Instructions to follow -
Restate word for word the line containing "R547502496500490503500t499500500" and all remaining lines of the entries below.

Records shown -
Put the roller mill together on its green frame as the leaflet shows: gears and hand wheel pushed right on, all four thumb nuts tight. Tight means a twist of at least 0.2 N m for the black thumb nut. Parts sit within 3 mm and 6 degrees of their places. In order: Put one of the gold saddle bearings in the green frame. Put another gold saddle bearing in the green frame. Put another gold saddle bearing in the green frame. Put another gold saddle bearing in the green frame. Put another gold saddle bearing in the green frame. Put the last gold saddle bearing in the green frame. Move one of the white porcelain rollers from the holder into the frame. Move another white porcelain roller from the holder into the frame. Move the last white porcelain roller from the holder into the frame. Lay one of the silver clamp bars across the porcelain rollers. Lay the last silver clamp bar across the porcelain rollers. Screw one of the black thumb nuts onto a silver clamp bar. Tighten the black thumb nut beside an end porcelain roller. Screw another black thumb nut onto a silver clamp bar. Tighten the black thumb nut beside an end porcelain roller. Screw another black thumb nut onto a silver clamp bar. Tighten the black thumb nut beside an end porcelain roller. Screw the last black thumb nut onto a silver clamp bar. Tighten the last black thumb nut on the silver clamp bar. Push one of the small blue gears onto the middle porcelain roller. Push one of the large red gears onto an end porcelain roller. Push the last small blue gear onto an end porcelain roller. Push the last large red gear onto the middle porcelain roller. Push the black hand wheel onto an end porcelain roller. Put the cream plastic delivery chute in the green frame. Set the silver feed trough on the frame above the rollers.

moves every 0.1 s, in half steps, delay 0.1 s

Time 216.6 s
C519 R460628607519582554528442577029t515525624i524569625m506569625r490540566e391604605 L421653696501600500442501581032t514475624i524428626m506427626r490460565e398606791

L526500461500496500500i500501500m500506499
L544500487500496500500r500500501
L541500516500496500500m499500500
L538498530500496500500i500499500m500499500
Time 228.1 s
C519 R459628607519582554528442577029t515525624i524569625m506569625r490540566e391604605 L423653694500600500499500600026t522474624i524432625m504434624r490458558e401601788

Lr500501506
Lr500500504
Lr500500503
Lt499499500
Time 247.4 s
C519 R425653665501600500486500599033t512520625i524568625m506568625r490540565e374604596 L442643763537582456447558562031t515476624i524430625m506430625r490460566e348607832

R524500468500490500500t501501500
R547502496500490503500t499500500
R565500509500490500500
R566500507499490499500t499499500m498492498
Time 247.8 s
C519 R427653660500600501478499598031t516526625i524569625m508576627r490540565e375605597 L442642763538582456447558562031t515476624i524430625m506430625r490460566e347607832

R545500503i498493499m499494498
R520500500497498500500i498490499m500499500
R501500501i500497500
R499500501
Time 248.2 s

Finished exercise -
R547502496500490503500t499500500
R565500509500490500500
R566500507499490499500t499499500m498492498
Time 247.8 s
C519 R427653660500600501478499598031t516526625i524569625m508576627r490540565e375605597 L442642763538582456447558562031t515476624i524430625m506430625r490460566e347607832

R545500503i498493499m499494498
R520500500497498500500i498490499m500499500
R501500501i500497500
R499500501
Time 248.2 s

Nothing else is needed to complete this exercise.